Things that people claim are “music” but aren’t really

Things that people claim are “music” but aren’t really

Please note-this list is not exhaustive

  • Whale/Dolphin “songs” – Awful, viscous fucking creatures that eat drowning fishermen and “talk” to each other in unpleasant high pitched voices (a bit like my dreams of pirate dwarves). And you always wanted to swim with them? You fucking freak. Is it any wonder that the Japanese try to kill as many as possible? Good luck to them I say-might wipe the smile off their fucking faces.

  • World Music-A dreadful cacophony of discordant nonsense. If you wish to listen to “Flight of the Condor” played on bagpipes, or “Danny Boy” played on the fucking pan pipes and sitar can I please suggest that you get voluntarily sectioned? Thank you.
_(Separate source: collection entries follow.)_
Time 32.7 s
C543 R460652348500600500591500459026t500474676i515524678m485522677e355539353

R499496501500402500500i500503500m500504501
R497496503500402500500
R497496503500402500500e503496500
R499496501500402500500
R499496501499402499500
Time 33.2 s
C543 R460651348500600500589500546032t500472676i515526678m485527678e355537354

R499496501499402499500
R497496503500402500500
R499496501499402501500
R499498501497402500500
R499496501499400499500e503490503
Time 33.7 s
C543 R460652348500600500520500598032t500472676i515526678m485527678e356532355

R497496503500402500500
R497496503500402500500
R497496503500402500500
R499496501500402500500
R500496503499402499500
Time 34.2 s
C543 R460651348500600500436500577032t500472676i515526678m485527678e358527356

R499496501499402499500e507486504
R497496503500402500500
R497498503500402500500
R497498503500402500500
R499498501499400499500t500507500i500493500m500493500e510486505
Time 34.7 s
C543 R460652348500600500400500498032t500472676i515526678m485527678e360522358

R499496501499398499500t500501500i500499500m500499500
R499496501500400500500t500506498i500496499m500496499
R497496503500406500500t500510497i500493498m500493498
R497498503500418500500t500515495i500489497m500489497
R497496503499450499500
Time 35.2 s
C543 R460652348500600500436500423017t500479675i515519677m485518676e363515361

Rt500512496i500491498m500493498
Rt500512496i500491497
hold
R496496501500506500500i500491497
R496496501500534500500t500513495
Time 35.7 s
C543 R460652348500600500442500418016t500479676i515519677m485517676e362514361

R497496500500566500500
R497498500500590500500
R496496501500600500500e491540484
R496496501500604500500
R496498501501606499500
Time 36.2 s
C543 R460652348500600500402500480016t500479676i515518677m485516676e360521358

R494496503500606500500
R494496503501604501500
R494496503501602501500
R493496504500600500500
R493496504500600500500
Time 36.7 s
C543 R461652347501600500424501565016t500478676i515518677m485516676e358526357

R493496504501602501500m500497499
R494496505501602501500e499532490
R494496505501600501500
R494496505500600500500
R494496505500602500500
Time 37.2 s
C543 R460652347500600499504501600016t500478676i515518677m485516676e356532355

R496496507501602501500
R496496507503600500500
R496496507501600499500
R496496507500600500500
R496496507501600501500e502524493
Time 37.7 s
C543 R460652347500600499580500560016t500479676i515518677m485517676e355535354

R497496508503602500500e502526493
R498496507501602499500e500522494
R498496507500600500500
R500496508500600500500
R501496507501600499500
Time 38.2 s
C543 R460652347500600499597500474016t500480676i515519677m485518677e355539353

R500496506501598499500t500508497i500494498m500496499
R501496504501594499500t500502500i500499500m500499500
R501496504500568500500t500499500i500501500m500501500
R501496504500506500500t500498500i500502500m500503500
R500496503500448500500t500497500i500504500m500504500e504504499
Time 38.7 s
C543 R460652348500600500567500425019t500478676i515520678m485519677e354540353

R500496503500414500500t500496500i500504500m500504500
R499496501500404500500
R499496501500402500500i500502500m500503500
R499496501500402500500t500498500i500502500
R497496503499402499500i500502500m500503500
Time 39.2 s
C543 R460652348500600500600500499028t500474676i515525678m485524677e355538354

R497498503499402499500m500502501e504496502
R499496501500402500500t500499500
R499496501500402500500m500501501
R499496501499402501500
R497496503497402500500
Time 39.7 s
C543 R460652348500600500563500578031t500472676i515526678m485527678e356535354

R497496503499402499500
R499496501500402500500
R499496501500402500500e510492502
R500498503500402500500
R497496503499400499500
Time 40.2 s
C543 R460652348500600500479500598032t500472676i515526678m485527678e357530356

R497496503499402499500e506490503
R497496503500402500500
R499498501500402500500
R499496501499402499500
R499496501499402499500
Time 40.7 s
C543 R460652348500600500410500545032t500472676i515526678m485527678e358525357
  • "Stomp!" – Don’t get me started on those cunts.

  • R n’ B – It’s just black people in shiny clothes warbling about gold jewellery and shagging. That’s not a genre, that’s just rubbish.

  • Craig Fucking David – As above but even more so. Craig David was initially famous as the man who came second in the international contest for “Least sexually threatening black man on the planet” (Will Smith came first, Lenny Henry a close third). It’s nothing to build a singing career on really.

  • Insipid pop music - Almost any current form of modern “pop music” that relies on a combination of insipid sexuality and/or cynical appeals to the burgeoning individuality of pubescent girls is by definition “the Devils work”. By this I mean the type of dreadful “girl band” started by the Spice Girls that has managed to reach it’s zenith with such dreadful groups as “Girl Aloud”. While I’m on the subject Boy Bands are just as bad-generally just four shiny little cunts on stools looking “moody” and “cute”. Faces you could punch all day and not get bored. Fuckers.

Increasingly, the only type of music Fat Edgar finds he can listen to is Motorhead.